YARGITAY KARARI
DAİRE : 13. Ceza Dairesi
ESAS NO : 2013/32748
KARAR NO : 2014/21605
KARAR TARİHİ : 18.06.2014
Tebliğname No : 2 – 2012/217349
MAHKEMESİ : Akhisar 2. Asliye Ceza Mahkemesi
TARİHİ : 31/05/2012
NUMARASI : 2011/70 (E) ve 2012/524 (K)
SUÇ : Hırsızlık
Mahalli mahkemece verilen hüküm temyiz edilmekle dosya incelenerek, gereği düşünüldü:
21/06/2010 tarihli olay yeri inceleme raporu içeriğine göre, sanık hakkında TCK’nın 151/1. maddesi uyarınca, mala zarar verme suçundan dava zamanaşımı içerisinde işlem yapılması olanaklı görülmüştür.
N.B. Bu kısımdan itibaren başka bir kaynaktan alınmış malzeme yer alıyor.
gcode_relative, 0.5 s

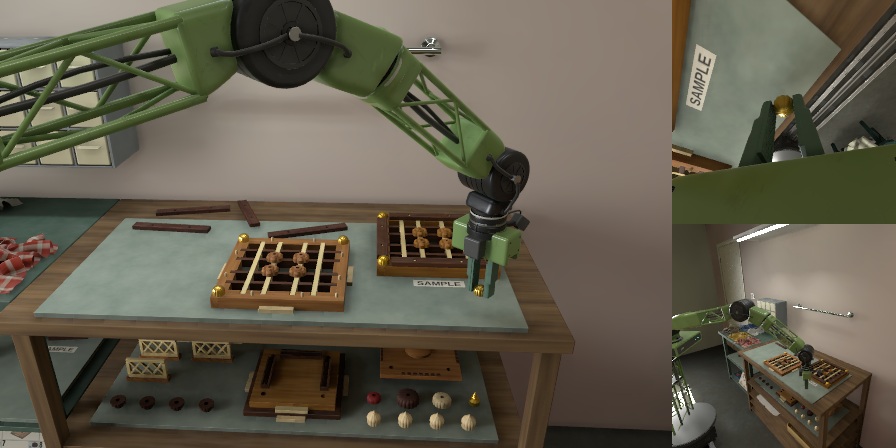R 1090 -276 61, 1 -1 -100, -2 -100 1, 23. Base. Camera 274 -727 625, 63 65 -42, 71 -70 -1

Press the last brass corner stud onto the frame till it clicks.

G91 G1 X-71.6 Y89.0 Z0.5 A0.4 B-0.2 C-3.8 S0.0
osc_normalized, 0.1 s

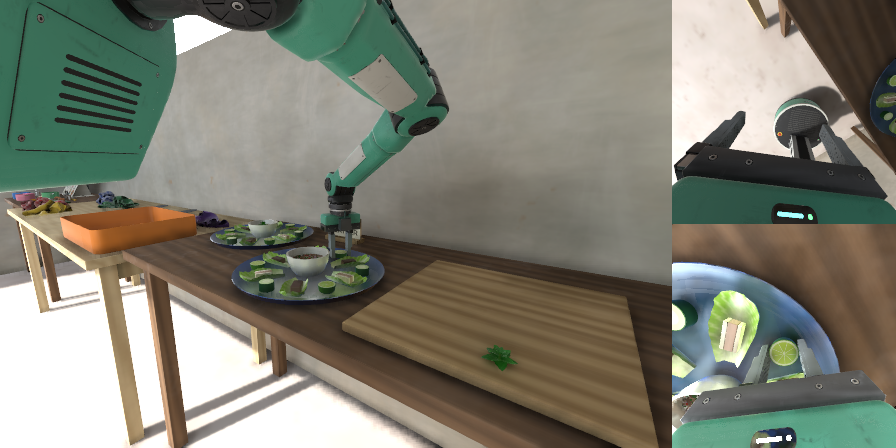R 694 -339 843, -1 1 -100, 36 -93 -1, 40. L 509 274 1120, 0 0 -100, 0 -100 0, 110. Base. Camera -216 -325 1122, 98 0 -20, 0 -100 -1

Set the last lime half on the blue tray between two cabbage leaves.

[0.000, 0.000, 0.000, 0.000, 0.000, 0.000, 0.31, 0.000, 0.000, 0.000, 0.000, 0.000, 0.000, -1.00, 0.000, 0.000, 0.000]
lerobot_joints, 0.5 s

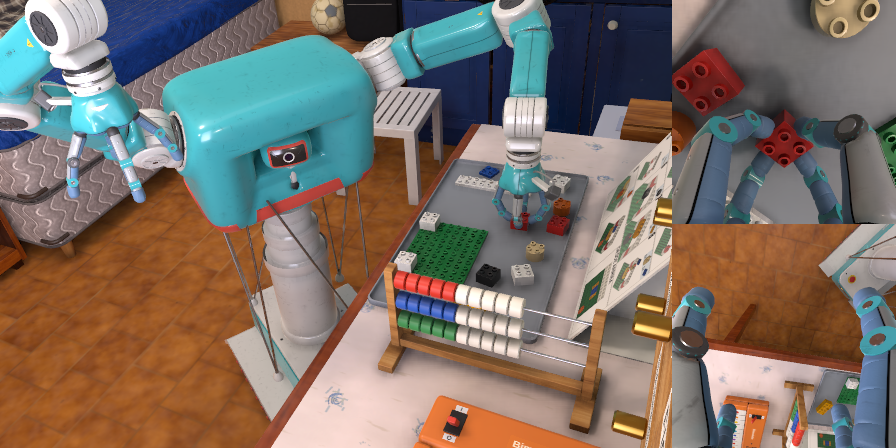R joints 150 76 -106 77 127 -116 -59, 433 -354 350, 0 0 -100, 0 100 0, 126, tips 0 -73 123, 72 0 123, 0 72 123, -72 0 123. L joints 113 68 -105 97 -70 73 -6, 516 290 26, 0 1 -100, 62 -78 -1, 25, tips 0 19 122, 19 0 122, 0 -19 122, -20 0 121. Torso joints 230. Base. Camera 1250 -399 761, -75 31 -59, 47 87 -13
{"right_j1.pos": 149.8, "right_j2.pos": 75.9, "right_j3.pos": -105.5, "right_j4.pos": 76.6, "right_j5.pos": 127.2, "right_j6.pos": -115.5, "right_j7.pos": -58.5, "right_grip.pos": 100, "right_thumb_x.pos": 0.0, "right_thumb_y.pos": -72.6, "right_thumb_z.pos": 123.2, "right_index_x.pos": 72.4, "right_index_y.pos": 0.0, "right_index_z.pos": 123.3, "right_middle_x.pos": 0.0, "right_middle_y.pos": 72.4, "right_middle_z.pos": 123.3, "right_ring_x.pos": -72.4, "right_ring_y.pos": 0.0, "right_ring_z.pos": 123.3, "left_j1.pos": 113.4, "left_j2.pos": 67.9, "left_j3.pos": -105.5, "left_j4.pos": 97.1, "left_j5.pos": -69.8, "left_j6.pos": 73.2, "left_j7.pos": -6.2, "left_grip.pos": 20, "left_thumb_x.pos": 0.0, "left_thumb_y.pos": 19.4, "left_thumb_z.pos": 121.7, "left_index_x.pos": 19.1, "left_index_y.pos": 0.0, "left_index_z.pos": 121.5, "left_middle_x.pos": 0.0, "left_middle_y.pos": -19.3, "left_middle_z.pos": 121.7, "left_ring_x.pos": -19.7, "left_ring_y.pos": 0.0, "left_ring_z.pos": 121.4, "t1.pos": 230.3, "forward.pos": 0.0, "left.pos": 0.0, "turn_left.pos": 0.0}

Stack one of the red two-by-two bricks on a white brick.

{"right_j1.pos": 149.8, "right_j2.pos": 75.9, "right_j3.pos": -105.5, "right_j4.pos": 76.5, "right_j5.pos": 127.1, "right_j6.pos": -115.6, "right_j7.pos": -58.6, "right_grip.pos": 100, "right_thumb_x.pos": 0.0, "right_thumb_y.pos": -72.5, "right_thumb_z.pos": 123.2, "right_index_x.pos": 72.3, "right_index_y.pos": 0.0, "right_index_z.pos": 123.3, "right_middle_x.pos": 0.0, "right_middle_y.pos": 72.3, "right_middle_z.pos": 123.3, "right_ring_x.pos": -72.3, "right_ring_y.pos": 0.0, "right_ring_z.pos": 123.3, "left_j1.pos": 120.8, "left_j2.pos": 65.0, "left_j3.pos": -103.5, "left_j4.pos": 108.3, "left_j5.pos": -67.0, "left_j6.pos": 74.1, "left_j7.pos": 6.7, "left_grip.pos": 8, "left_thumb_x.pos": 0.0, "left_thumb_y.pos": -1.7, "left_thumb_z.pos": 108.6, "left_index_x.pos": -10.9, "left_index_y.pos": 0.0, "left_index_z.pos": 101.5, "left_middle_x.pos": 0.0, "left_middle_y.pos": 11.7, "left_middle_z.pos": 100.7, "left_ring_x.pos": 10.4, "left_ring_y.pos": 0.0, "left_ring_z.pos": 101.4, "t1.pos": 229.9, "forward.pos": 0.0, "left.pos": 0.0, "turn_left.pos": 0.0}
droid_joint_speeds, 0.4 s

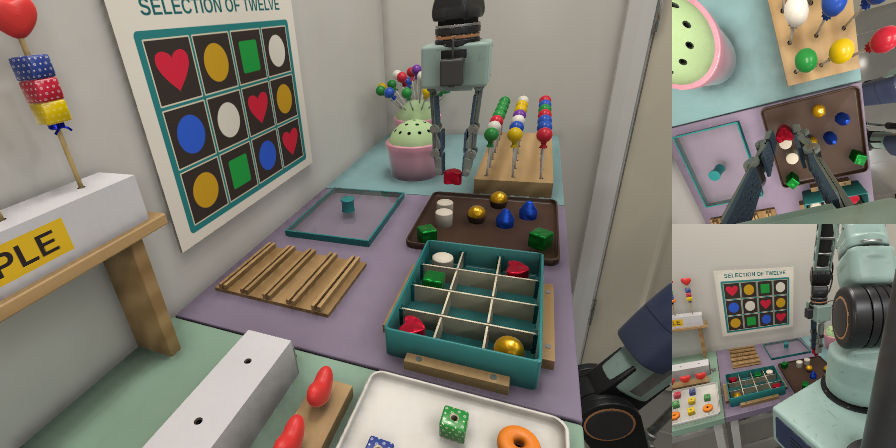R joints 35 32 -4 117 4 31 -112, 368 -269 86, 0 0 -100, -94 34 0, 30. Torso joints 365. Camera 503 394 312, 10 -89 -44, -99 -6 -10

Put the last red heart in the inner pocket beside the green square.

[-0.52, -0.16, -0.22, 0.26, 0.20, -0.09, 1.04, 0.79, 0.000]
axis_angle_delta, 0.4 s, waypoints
Y.C.G.K.’nın 15.12.2009 günlü, 6/242-291 esas ve karar sayılı içtihadında belirtildiği üzere, “…daha çoğunu alabilme olanağı varken yalnızca gereksinimi kadar ve değer olarak az olan şeyi alma” görüşünün, TCK’nın 145. madde uygulamasında bütünüyle reddedilmesi mümkün değil ise de, maddenin, yalnızca bu tanımlamayla sınırlandırılması da olanaklı olmadığından. 145. maddenin gerek ilk şekli, gerekse değiştirilmiş biçimi; ortak tanımlama ile, hırsızlık suçunun konusunu oluşturan değerin az olmasını temel aldığından, TCK’nın 145. maddesine göre, faile verilen cezada indirim yapılabilmesi için malın değerinin az olması yeterli olup, hâkim indirim oranını TCK’nın 3. maddesinde öngörüldüğü üzere “işlenilen fiilin ağırlığıyla orantılı” olacak şekilde saptaması gerektiğinden tebliğnamedeki bozma isteyen görüşe iştirak edilmemiştir.
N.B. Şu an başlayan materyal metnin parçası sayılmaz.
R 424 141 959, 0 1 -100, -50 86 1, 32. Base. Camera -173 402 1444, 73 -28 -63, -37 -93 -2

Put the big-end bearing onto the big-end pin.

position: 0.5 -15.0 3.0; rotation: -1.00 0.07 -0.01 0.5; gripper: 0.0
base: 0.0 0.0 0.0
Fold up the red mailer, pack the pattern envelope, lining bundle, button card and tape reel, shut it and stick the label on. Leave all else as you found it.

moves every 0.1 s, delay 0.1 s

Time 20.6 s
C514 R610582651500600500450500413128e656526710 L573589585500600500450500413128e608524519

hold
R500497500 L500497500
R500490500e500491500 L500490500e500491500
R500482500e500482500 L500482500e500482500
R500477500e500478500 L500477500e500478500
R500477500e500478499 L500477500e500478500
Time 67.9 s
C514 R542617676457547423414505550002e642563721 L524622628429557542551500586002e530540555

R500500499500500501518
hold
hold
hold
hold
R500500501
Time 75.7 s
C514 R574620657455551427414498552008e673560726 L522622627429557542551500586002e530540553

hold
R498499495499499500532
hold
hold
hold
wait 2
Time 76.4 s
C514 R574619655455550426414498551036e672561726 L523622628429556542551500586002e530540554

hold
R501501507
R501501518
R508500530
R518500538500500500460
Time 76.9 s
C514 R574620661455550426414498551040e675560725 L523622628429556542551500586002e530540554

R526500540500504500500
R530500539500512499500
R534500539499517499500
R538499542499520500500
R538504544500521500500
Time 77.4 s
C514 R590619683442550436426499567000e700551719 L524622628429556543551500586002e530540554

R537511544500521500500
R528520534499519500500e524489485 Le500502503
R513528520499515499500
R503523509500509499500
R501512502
Dosya ve duruşma tutanakları içeriğine, toplanıp karar yerinde incelenerek tartışılan hukuken geçerli ve elverişli kanıtlara, gerekçeye ve hakimin takdirine göre; suçun suça sürüklenen çocuk tarafından işlendiğini kabulde usul ve yasaya aykırılık bulunmadığı anlaşılmış, diğer temyiz itirazları da yerinde görülmemiştir.
Ancak;
1-) Suç tarihinde güneşin doğuş saatinin 05:39 olması ve gece vaktinin TCK’nun 6/1-e maddesi gereği 04:39 ‘a kadar devam etmesi karşısında suçun işlenme saatinin 04:20 olması da dikkate alındığında suça sürüklenen çocuk hakkında TCK’nun 143. maddesinin uygulanması gerekirken yazılı şekilde karar verilmesi,
2-) Suça sürüklenen çocuğun suç tarihinde 18 yaşını tamamlamamış olması ve daha önce hapis cezasına mahkum edilmediğinin anlaşılması karşısında; 5237 sayılı TCK’nın 50/3. maddesi gereğince, hükmedilen kısa süreli hapis cezasının aynı Kanunun 50/1. maddesinde öngörülen seçenek yaptırımlardan birine çevrilmesinde zorunluluk bulunduğunun gözetilmemesi,
Bozmayı gerektirmiş, Cumhuriyet Savcısının temyiz itirazları bu bakımdan yerinde görülmüş olduğundan, hükmün açıklanan nedenlerle tebliğnameye uygun olarak BOZULMASINA, 18/06/2014 tarihinde oybirliğiyle karar verildi.